Вдруг оркестр гремит средь музыкального пейзажа, эфирного и драматического, узором геральдической мелодии. Несколькими смелыми начертаниями с ног до головы освещает приближающегося Тангейзера. Лучи блещут в сумраке, завитки облаков облекаются в манящие формы бедер и, упруго закругляясь, трепещут шеи, нагота заполняет голубые небесные лавины. Вопли вожделений, зовы сладострастия, сверхплотские порывы изрыгает оркестр, и Венера восстает над волнистым хороводом изнемогших, обессиленных нимф -- не античная Венера, древняя Афродита, своими безгрешными очертаниями пленявшая богов и людей во времена языческих алканий, но Венера вещая и грозная, Венера христианская, -- да отпустится противоестественный грех такого сближения слов!

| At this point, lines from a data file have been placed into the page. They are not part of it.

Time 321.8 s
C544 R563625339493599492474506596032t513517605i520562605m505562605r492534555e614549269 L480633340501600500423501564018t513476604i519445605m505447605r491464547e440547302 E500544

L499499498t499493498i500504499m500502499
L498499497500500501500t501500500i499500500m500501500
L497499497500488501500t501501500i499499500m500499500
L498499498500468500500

Пред нами не неувядаемая красота, предводившая земными радостями, влечениями художественными и чувственными, как понимало ее пластическое вдохновение Эллады, но -- самое воплощение Духа Зла, истечение всемогущего сладострастия, образ Сатаны, неотразимого, великолепного, без устали подстерегающего христианские души, разящего их своим чарующим злотворным оружием.

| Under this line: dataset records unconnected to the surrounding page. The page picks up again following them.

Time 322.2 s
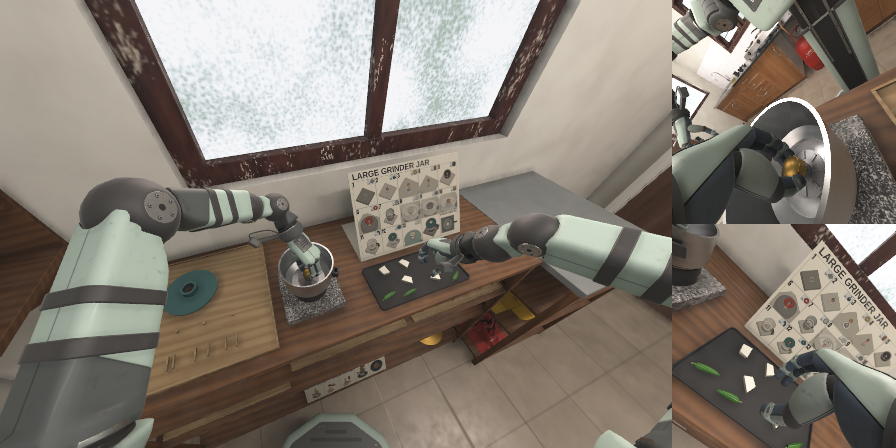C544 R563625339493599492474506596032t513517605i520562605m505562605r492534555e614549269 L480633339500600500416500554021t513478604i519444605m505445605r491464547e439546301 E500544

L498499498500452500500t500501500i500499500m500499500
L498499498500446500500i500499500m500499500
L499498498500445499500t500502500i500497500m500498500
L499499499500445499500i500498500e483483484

Созданная Вагнером Венера являет телесную природу бытия, аллегорию зла, борющегося с добром, символ нашего внутреннего ада, противного нашему внутреннему небу; она мгновенно увлекает нас в глубь веков, к непостижимому величию символической поэмы Пруденция, живого Тангейзера, который целые годы утопал в блуде и, вырвавшись наконец из объятий победоносной дьяволицы, укрылся в покаянном культе Богоматери.
И кажется, что Венера музыканта происходит от блудницы поэта, белой властительницы, умащенной благовониями, губящей жертвы свои силой дурманящих цветов; и кажется, что манит и пленяет вагнеровская Венера, подобно опаснейшей богине Пруденция, имя которой не может начертать бестрепетно поэт: Sodomita libido.
Но напоминая своим обликом аллегорические сущности Средних веков, она вместе с тем не лишена и пряной приправы современности, вкрапляя искусительную изысканность ума в катящийся поток дикого сладострастия; преувеличенными ощущениями она украшает наивную канву древних времен и обостренной нервностью восторгов повышает вероятность падения героя, нежданно посвящаемого в многообразную мозговую извращенность века, в котором мы живем.
И уступает дух Тангейзера, и изнемогает его тело. Зачарованный несказанными обещаниями, пламенным дыханием, согрешив, падает он в оскверняющие объятия обвивающих его облаков. И в торжествующем гимне зла исчезает лик его мелодии. Стихает рыкающая буря плоти, потухают зарницы, слабеют рокочущие в оркестре взрывы электричества. Смиряется несравненный гул больших медных труб, казалось воплощавших ослепительный пурпур, пышность золота, -- ив светлеющем ночном эфире звенит блаженно тонкий шелест, чуть уловимая дрожь сталкивающихся звуков, восхитительно голубых, воздушно розовых. Заря занимается; будто расписанное белыми звуками арфы, белеет колеблющееся небо, окрашивается тонами неуверенными, понемногу крепнущими и, наконец, блистающими в пышном "аллилуйя", в оглушительном сиянии кимвал и медных труб. Солнце восходит, вырастает снопом, пронзает расширяющуюся ленту горизонта, словно восстает из глубины озера, переливчатые воды которого бурлят, зажигаясь отраженными лучами. Кантика парит вдали, по временам прорывается, -- верная кантика паломников, очищающих последние язвы души, истощенной диавольскою битвой. И во славу искупления устремляются материя и дух, в светлом апофеозе соединяются добро и зло, целомудрие и сладострастие сплетаются в обоих мотивах, которые змеятся, смешивая быстрые истощающие лобзанья скрипок, сверкающие скорбные ласки ослабевших и натянутых струн с хором, текущим величественно и спокойно, с доверчивой мелодией, с песнью души, ныне коленопреклоненной, славословя погружающейся в Господа, обретающей на лоне Господнем нерушимую опору.
В трепетном восторге выходишь из обыденной залы, где свершилось чудо проникновенной музыки, и уносишь с собой неизгладимое воспоминание об увертюре Тангейзера -- дивном вступительном изложении трех его действий.